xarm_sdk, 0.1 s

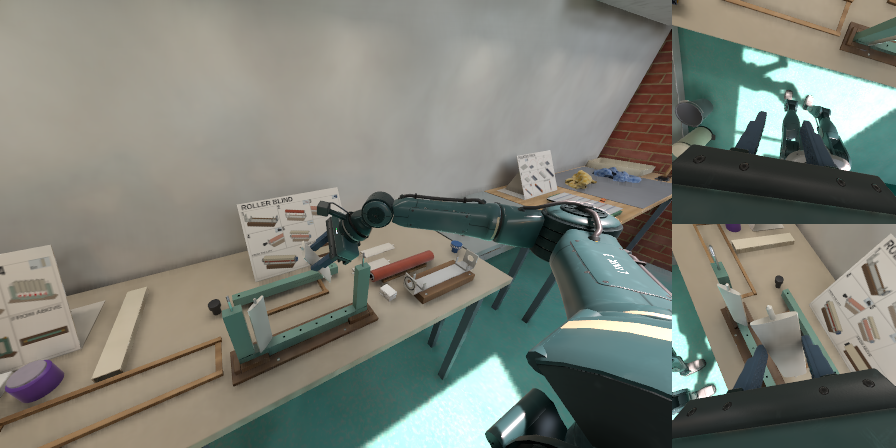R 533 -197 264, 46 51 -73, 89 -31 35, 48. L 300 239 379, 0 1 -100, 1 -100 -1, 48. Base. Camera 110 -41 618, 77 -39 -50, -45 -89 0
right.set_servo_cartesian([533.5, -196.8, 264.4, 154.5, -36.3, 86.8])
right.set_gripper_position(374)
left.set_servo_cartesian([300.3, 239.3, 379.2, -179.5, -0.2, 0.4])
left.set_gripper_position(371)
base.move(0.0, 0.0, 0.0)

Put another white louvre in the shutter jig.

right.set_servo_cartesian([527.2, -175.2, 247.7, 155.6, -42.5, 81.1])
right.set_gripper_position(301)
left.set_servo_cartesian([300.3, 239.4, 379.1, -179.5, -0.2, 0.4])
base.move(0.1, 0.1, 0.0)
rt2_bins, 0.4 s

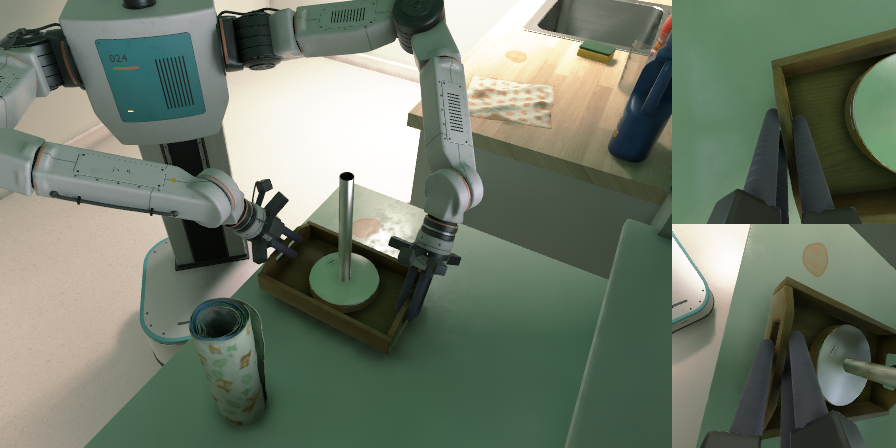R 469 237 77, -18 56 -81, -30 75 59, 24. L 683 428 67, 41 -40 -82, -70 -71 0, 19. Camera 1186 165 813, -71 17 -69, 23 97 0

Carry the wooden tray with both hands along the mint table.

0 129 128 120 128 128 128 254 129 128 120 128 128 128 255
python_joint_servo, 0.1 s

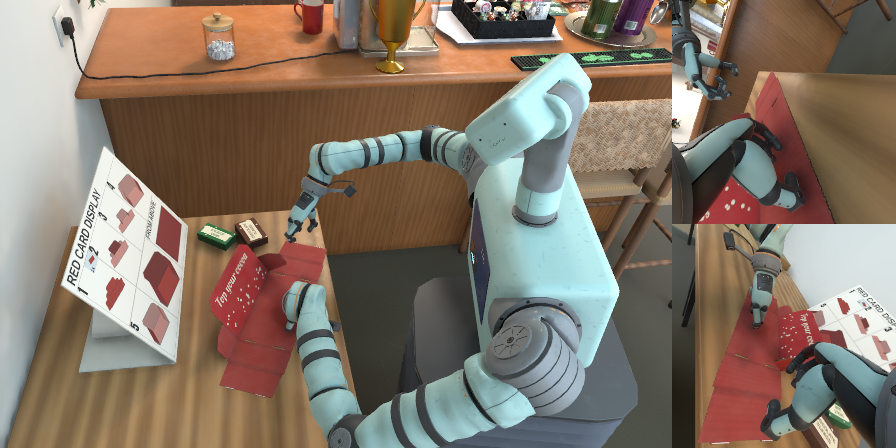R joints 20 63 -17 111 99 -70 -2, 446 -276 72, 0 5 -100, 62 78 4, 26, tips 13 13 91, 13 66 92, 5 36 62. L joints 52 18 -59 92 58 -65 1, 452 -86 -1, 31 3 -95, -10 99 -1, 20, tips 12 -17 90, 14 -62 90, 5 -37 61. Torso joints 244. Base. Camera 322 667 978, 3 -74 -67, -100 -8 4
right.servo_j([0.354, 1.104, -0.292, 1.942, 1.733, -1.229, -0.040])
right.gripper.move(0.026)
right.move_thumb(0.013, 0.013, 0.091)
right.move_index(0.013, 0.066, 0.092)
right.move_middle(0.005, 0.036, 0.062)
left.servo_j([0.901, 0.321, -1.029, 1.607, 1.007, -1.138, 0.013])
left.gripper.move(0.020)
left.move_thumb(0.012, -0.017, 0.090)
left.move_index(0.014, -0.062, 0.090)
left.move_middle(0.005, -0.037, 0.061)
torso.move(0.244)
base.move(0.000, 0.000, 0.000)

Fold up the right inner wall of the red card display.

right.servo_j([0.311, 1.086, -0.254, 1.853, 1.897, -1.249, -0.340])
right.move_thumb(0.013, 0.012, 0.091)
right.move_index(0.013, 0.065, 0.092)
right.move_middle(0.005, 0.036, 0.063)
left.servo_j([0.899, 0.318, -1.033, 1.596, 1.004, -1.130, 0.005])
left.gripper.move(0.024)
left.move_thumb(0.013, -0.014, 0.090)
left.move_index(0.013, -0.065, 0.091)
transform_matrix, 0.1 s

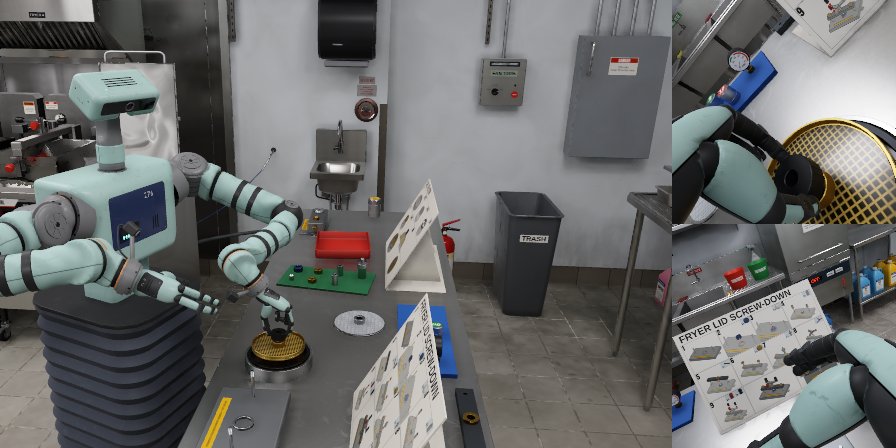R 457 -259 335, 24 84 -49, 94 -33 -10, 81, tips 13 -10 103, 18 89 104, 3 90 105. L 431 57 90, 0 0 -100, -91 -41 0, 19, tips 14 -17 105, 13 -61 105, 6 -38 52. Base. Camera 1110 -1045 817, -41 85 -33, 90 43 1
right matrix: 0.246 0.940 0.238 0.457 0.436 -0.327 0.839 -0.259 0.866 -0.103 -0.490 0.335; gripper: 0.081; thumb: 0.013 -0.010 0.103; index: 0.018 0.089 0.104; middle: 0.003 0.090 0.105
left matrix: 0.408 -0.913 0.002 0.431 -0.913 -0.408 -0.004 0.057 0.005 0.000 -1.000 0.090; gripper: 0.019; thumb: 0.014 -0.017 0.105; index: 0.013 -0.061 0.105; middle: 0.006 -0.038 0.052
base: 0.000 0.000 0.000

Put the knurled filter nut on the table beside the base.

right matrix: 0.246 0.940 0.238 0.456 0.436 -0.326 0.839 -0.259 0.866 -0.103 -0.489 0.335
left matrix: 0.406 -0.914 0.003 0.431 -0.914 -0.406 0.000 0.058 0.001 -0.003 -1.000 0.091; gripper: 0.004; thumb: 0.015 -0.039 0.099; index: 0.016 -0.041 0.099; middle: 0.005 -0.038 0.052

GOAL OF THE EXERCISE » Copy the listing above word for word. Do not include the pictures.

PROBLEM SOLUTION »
xarm_sdk, 0.1 s

R 533 -197 264, 46 51 -73, 89 -31 35, 48. L 300 239 379, 0 1 -100, 1 -100 -1, 48. Base. Camera 110 -41 618, 77 -39 -50, -45 -89 0
right.set_servo_cartesian([533.5, -196.8, 264.4, 154.5, -36.3, 86.8])
right.set_gripper_position(374)
left.set_servo_cartesian([300.3, 239.3, 379.2, -179.5, -0.2, 0.4])
left.set_gripper_position(371)
base.move(0.0, 0.0, 0.0)

Put another white louvre in the shutter jig.

right.set_servo_cartesian([527.2, -175.2, 247.7, 155.6, -42.5, 81.1])
right.set_gripper_position(301)
left.set_servo_cartesian([300.3, 239.4, 379.1, -179.5, -0.2, 0.4])
base.move(0.1, 0.1, 0.0)
rt2_bins, 0.4 s

R 469 237 77, -18 56 -81, -30 75 59, 24. L 683 428 67, 41 -40 -82, -70 -71 0, 19. Camera 1186 165 813, -71 17 -69, 23 97 0

Carry the wooden tray with both hands along the mint table.

0 129 128 120 128 128 128 254 129 128 120 128 128 128 255
python_joint_servo, 0.1 s

R joints 20 63 -17 111 99 -70 -2, 446 -276 72, 0 5 -100, 62 78 4, 26, tips 13 13 91, 13 66 92, 5 36 62. L joints 52 18 -59 92 58 -65 1, 452 -86 -1, 31 3 -95, -10 99 -1, 20, tips 12 -17 90, 14 -62 90, 5 -37 61. Torso joints 244. Base. Camera 322 667 978, 3 -74 -67, -100 -8 4
right.servo_j([0.354, 1.104, -0.292, 1.942, 1.733, -1.229, -0.040])
right.gripper.move(0.026)
right.move_thumb(0.013, 0.013, 0.091)
right.move_index(0.013, 0.066, 0.092)
right.move_middle(0.005, 0.036, 0.062)
left.servo_j([0.901, 0.321, -1.029, 1.607, 1.007, -1.138, 0.013])
left.gripper.move(0.020)
left.move_thumb(0.012, -0.017, 0.090)
left.move_index(0.014, -0.062, 0.090)
left.move_middle(0.005, -0.037, 0.061)
torso.move(0.244)
base.move(0.000, 0.000, 0.000)

Fold up the right inner wall of the red card display.

right.servo_j([0.311, 1.086, -0.254, 1.853, 1.897, -1.249, -0.340])
right.move_thumb(0.013, 0.012, 0.091)
right.move_index(0.013, 0.065, 0.092)
right.move_middle(0.005, 0.036, 0.063)
left.servo_j([0.899, 0.318, -1.033, 1.596, 1.004, -1.130, 0.005])
left.gripper.move(0.024)
left.move_thumb(0.013, -0.014, 0.090)
left.move_index(0.013, -0.065, 0.091)
transform_matrix, 0.1 s

R 457 -259 335, 24 84 -49, 94 -33 -10, 81, tips 13 -10 103, 18 89 104, 3 90 105. L 431 57 90, 0 0 -100, -91 -41 0, 19, tips 14 -17 105, 13 -61 105, 6 -38 52. Base. Camera 1110 -1045 817, -41 85 -33, 90 43 1
right matrix: 0.246 0.940 0.238 0.457 0.436 -0.327 0.839 -0.259 0.866 -0.103 -0.490 0.335; gripper: 0.081; thumb: 0.013 -0.010 0.103; index: 0.018 0.089 0.104; middle: 0.003 0.090 0.105
left matrix: 0.408 -0.913 0.002 0.431 -0.913 -0.408 -0.004 0.057 0.005 0.000 -1.000 0.090; gripper: 0.019; thumb: 0.014 -0.017 0.105; index: 0.013 -0.061 0.105; middle: 0.006 -0.038 0.052
base: 0.000 0.000 0.000

Put the knurled filter nut on the table beside the base.

right matrix: 0.246 0.940 0.238 0.456 0.436 -0.326 0.839 -0.259 0.866 -0.103 -0.489 0.335
left matrix: 0.406 -0.914 0.003 0.431 -0.914 -0.406 0.000 0.058 0.001 -0.003 -1.000 0.091; gripper: 0.004; thumb: 0.015 -0.039 0.099; index: 0.016 -0.041 0.099; middle: 0.005 -0.038 0.052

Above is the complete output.